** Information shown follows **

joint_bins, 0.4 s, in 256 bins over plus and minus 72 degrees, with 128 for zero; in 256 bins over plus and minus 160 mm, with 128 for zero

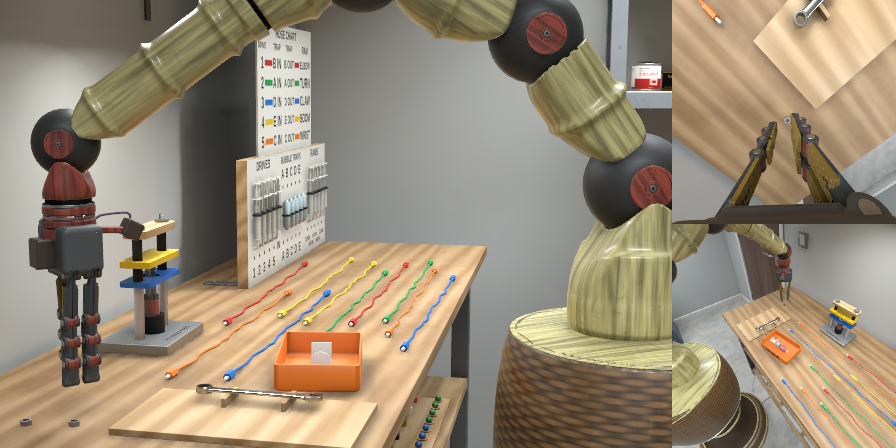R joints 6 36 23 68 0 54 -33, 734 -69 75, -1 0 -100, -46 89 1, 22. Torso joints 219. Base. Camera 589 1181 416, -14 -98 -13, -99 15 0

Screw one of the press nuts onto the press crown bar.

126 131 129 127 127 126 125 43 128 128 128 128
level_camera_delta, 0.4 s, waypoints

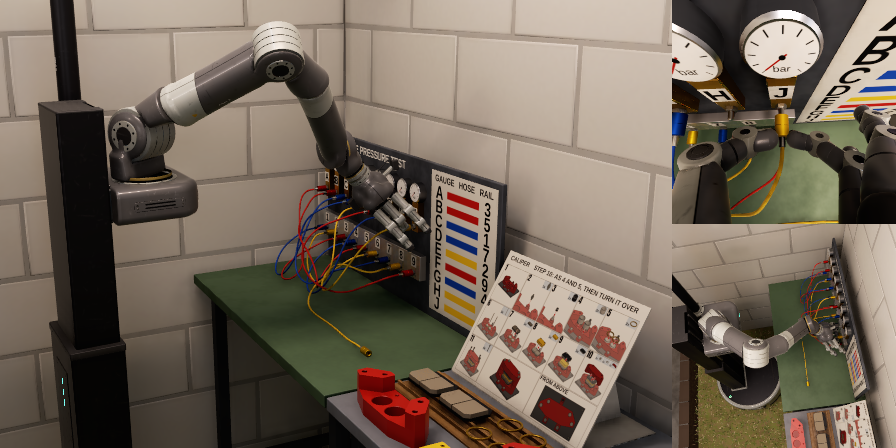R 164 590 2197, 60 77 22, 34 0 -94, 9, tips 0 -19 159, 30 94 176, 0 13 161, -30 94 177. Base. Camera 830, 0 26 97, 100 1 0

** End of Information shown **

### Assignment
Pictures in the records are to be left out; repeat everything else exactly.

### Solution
joint_bins, 0.4 s, in 256 bins over plus and minus 72 degrees, with 128 for zero; in 256 bins over plus and minus 160 mm, with 128 for zero

R joints 6 36 23 68 0 54 -33, 734 -69 75, -1 0 -100, -46 89 1, 22. Torso joints 219. Base. Camera 589 1181 416, -14 -98 -13, -99 15 0

Screw one of the press nuts onto the press crown bar.

126 131 129 127 127 126 125 43 128 128 128 128
level_camera_delta, 0.4 s, waypoints

R 164 590 2197, 60 77 22, 34 0 -94, 9, tips 0 -19 159, 30 94 176, 0 13 161, -30 94 177. Base. Camera 830, 0 26 97, 100 1 0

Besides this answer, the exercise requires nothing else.